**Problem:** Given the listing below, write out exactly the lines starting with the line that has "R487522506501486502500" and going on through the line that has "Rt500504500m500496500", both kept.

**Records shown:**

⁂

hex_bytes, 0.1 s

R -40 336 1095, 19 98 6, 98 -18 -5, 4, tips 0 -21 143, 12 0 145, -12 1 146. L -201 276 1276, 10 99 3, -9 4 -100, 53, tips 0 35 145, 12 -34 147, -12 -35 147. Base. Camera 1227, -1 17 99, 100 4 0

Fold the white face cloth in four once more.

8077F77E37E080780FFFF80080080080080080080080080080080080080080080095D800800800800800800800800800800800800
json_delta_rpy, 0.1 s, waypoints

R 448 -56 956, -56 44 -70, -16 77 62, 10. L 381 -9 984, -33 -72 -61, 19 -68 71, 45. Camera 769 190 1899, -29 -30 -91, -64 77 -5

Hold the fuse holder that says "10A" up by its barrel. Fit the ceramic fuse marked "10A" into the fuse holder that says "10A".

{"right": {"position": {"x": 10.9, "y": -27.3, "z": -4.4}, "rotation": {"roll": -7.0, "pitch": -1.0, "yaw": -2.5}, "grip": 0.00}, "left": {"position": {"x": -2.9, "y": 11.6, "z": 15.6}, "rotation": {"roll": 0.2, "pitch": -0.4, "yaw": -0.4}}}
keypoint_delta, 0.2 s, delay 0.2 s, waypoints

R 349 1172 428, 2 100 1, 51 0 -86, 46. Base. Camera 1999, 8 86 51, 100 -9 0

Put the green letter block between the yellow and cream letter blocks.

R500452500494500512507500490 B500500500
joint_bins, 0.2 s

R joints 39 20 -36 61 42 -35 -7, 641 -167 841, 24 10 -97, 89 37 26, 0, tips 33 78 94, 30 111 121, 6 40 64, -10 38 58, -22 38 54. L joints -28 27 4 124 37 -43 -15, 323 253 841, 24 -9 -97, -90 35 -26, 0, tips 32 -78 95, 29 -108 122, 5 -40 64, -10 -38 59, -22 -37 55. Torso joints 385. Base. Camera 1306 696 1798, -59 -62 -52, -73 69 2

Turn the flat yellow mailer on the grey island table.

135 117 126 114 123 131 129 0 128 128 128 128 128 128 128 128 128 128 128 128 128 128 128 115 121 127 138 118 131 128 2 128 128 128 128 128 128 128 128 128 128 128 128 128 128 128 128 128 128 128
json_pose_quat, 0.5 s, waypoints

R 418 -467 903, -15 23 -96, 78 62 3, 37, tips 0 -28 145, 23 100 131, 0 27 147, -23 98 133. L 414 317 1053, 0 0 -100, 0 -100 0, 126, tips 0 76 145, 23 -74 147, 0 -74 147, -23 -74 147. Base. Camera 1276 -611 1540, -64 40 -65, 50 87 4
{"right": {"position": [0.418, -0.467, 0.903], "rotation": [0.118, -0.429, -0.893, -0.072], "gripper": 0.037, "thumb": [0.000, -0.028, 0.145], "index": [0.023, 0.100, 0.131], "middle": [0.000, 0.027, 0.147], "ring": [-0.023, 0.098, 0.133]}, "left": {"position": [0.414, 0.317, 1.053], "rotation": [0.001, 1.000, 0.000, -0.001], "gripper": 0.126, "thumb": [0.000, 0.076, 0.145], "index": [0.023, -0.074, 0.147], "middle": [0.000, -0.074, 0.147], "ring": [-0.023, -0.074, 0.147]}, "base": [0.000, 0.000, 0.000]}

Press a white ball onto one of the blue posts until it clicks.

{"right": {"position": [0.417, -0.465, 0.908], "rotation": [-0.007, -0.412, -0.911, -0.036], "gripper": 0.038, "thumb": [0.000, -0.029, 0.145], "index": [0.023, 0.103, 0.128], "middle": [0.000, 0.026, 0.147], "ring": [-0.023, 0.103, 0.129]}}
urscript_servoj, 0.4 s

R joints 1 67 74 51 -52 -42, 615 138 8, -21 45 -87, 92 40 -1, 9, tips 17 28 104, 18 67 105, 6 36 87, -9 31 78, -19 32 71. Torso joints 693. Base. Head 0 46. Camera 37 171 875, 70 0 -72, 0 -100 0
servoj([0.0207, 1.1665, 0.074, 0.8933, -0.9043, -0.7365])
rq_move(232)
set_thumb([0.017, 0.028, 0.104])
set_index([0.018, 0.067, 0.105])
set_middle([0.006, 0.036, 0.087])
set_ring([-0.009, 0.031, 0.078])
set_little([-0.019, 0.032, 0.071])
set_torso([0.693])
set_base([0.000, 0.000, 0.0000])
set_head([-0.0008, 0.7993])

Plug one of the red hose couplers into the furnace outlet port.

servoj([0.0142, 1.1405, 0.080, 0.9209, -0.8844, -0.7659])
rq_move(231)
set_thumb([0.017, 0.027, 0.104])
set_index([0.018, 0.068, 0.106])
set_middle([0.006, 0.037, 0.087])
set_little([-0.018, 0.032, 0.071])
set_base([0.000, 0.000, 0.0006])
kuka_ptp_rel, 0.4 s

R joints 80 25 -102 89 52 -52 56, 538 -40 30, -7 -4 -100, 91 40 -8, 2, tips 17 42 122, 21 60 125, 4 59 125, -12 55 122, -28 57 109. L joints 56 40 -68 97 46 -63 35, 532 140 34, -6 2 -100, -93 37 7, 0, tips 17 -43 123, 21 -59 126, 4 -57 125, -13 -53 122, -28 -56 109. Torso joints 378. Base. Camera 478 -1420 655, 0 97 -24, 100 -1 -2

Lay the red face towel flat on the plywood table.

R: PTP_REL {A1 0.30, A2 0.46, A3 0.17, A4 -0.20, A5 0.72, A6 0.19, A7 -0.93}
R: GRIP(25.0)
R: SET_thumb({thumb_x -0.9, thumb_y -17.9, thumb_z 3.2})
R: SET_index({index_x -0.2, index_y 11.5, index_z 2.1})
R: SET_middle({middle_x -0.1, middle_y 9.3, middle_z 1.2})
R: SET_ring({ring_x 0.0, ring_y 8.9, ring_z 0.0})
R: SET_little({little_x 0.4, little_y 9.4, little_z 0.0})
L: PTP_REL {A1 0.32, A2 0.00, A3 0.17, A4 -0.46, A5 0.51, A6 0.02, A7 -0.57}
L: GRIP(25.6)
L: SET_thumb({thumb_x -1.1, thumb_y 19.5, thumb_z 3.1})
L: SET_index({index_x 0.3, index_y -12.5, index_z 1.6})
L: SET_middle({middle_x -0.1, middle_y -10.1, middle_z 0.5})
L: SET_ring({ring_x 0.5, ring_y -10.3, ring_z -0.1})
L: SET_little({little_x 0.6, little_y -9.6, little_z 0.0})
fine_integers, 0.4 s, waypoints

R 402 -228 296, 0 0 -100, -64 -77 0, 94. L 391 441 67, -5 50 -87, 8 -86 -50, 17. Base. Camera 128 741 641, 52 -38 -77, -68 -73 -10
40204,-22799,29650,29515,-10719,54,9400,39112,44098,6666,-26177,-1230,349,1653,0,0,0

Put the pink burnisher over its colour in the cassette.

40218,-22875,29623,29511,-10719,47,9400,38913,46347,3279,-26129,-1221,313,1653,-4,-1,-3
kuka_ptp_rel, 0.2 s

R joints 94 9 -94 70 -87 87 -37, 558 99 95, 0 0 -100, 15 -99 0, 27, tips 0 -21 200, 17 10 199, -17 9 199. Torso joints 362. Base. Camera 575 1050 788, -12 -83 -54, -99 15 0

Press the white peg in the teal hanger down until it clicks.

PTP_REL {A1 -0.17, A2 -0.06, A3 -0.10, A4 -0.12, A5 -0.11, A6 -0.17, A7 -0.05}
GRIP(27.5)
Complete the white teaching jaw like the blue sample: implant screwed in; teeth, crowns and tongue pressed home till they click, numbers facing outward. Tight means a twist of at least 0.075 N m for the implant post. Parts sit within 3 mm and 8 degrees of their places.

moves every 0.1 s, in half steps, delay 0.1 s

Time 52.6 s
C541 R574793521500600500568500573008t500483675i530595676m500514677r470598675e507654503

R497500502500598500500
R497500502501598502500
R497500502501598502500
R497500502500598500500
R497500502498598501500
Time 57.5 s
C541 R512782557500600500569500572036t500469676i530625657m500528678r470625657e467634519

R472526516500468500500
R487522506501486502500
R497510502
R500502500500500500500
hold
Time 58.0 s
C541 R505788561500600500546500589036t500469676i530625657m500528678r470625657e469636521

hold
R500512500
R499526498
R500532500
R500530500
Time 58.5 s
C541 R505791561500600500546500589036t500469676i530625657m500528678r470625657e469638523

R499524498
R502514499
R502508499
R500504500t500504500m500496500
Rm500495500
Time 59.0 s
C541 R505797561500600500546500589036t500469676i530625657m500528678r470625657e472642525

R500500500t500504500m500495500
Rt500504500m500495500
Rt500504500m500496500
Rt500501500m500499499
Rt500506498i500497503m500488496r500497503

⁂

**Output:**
R487522506501486502500
R497510502
R500502500500500500500
hold
Time 58.0 s
C541 R505788561500600500546500589036t500469676i530625657m500528678r470625657e469636521

hold
R500512500
R499526498
R500532500
R500530500
Time 58.5 s
C541 R505791561500600500546500589036t500469676i530625657m500528678r470625657e469638523

R499524498
R502514499
R502508499
R500504500t500504500m500496500
Rm500495500
Time 59.0 s
C541 R505797561500600500546500589036t500469676i530625657m500528678r470625657e472642525

R500500500t500504500m500495500
Rt500504500m500495500
Rt500504500m500496500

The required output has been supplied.